His buddy and fellow student, Garrett Smith, 21, also told of sampling
ecstasy. "At my high school here, there were only 20 good Mormons," Smith
said. "The rest were, like, jocks who just wanted to get stoned."

Salt Lake's drug counselors know the type. They have seen the demand for
treatment spike 20 percent since the mid-1990s, driven largely by meth users
under age 35. Clinic operators say that while most speed addicts are
lower-income white people, the meth plague has cut across the socioeconomic
spectrum.

"I don't know why we're seeing proportionately more meth here than other
places," said Bruce Jacobson, director of the Cornerstone clinic near
downtown. "We wonder about that ourselves.

"Obviously, we live in a more conservative area. But I can't say with any
confidence or certainty what the influence of the Mormon Church is on the
drug problem here."

Barbara Hardy, who heads Salt Lake County's drug abuse programs, considers
the church a mixed blessing in her mission. Its anti-drug strictures, she
says, have undoubtedly steered countless young people away from narcotics.

Then again, Hardy added, the church's preeminence may have fostered a false
sense of security. Utah's population of 2.1 million is 70 percent Mormon, a
figure that has been fairly constant for four decades. About 60 percent of
the Salt Lake region's 1.2 million residents belong to the church.

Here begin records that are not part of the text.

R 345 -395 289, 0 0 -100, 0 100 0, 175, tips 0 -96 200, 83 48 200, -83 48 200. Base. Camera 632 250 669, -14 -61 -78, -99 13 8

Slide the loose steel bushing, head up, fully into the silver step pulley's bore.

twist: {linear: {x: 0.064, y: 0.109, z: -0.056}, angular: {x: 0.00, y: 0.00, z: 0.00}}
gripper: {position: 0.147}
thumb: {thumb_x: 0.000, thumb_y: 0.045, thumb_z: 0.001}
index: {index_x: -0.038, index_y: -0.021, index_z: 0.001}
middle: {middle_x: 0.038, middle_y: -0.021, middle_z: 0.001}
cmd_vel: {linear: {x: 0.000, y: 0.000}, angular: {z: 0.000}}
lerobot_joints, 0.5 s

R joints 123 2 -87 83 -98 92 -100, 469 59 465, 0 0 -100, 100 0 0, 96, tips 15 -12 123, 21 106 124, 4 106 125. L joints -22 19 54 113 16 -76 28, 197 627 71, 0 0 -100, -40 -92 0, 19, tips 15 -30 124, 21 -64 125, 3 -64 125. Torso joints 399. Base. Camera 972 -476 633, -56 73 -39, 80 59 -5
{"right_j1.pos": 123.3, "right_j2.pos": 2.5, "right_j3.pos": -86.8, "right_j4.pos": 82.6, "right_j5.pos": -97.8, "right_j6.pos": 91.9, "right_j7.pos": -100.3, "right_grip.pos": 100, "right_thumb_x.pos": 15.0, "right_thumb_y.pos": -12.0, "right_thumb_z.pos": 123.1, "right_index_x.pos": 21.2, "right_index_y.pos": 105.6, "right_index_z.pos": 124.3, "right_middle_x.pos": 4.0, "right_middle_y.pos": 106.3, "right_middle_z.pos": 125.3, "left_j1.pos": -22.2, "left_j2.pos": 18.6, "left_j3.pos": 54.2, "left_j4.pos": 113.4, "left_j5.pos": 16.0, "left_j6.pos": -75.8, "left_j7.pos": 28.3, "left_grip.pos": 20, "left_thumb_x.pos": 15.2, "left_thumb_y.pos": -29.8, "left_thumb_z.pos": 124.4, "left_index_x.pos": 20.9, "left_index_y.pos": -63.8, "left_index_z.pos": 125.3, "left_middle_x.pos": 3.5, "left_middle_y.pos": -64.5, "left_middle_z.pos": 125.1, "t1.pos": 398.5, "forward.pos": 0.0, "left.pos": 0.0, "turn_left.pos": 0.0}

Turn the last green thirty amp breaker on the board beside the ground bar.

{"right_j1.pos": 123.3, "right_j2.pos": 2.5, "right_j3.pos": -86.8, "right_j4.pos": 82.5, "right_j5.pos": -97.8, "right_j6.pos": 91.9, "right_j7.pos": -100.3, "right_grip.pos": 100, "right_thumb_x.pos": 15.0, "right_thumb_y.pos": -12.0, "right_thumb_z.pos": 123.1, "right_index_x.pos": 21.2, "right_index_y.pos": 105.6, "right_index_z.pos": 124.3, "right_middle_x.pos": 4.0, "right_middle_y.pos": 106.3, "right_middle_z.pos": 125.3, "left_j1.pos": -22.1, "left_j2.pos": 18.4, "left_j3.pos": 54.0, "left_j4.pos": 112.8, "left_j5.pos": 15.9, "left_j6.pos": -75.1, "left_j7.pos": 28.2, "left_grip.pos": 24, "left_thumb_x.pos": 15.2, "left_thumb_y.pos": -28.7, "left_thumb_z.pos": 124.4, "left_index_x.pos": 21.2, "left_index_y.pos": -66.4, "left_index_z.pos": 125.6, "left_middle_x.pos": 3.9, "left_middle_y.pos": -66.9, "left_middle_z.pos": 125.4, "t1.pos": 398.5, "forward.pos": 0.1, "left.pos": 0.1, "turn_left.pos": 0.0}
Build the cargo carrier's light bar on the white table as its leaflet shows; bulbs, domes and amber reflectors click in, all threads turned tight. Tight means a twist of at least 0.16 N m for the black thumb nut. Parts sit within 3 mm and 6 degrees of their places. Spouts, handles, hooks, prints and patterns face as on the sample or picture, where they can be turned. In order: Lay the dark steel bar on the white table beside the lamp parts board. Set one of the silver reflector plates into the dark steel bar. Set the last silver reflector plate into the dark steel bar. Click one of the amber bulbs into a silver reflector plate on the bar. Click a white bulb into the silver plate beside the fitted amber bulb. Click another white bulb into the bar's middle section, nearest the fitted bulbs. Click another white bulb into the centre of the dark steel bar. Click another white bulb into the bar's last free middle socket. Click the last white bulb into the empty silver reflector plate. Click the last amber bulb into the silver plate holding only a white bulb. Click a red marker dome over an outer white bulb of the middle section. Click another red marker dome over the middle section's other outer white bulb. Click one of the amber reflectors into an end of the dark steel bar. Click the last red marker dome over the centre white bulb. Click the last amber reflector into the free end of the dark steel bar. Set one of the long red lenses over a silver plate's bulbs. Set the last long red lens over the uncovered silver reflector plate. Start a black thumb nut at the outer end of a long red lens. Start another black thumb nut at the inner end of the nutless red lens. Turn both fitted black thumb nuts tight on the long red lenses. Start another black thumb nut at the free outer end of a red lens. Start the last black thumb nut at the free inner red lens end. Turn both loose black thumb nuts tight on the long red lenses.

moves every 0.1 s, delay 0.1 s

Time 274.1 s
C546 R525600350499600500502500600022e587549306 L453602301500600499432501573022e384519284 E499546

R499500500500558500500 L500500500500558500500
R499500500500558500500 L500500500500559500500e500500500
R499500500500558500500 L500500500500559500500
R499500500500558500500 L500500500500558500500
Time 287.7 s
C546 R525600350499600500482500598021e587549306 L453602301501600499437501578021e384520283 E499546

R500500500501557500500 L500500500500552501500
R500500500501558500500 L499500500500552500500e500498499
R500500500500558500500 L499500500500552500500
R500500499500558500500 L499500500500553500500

"It's easier here to look the other way and say the drug problem doesn't
happen," said Hardy. "Denial is a wonderful thing."

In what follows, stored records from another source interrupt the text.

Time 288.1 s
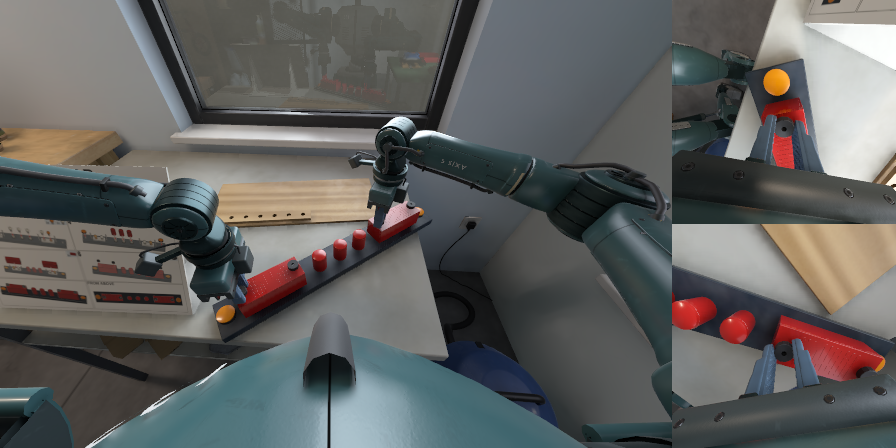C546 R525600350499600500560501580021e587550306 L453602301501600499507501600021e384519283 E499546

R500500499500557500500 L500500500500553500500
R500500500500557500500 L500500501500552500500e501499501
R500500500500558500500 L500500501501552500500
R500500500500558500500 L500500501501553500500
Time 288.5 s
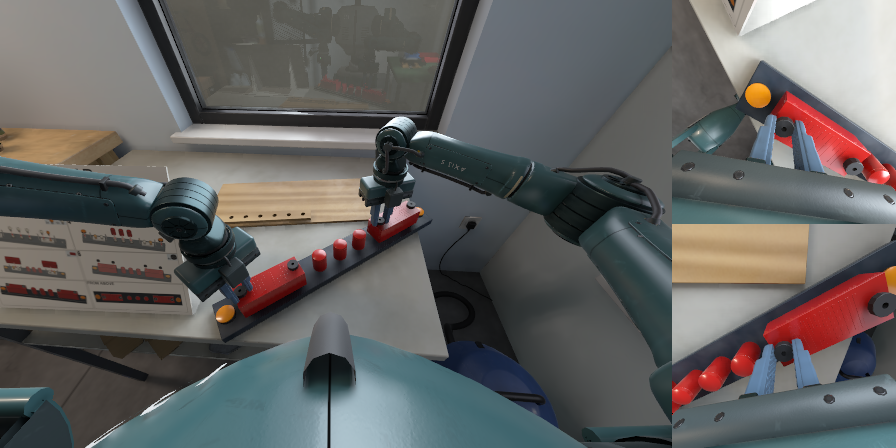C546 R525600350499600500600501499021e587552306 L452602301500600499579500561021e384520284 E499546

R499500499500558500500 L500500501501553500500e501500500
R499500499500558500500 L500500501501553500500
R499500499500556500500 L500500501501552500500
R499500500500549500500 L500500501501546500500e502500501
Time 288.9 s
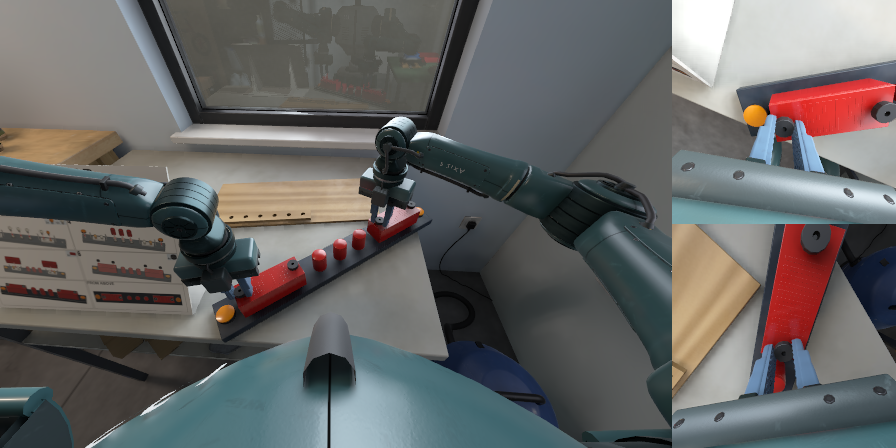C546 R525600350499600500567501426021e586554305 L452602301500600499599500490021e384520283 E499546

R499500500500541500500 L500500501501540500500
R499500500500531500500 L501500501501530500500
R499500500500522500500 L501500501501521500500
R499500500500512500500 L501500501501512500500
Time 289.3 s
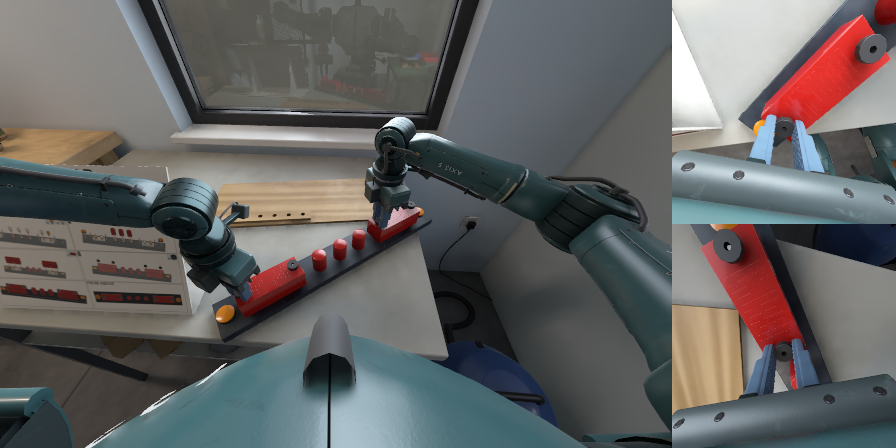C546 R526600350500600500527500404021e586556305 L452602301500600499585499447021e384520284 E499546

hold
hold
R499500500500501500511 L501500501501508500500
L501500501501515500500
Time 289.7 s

Church spokesman Dale Bills sat down to discuss drugs in a paneled
conference room at the Joseph Smith Memorial Building. The gem of marbled
columns and stained-glass ceilings was once the Hotel Utah. It's across Main
Street from Temple Square, whose six-spired worship hall is Salt Lake's
tangible heart and soul.

"Our message is the same, the doctrine is the same, the principles are the
same," said Bills, referring to the church's stance on drugs. "We set a high
standard, but not all kids are perfect."

The church offers its own drug treatment programs, including 57 weekly
group-counseling sessions in Utah. "It's sort of our take on AA," said James
Goodrich, the church's welfare director for northern Utah.

Attendance is modest, however; 15 to 20 people turn out at each meeting.
Brown, the Mormon social services executive, said the church has yet to see
a marked upswing in demand for help.

"It has not been reported to me that we have any dramatic increases," he
added. But he acknowledged that admission rolls at secular clinics might
paint a darker picture.

Don Mendrala, now in his fourth year as chief of the DEA's Salt Lake office,
says he had envisioned a much brighter picture when he transferred here
after stints in St. Louis and Chicago.

"I thought this would be a nice, quiet community," he said. His desk phone
was ringing. Night had begun to fall, a busy time. "I'd been completely
unaware of the problems."

The phone bleated away. Mendrala had to iron out the details of a predawn
raid set for the following morning. "We want to get 'em while they're
sleeping," he said.

It was another meth lab. Not far from Pioneer Park.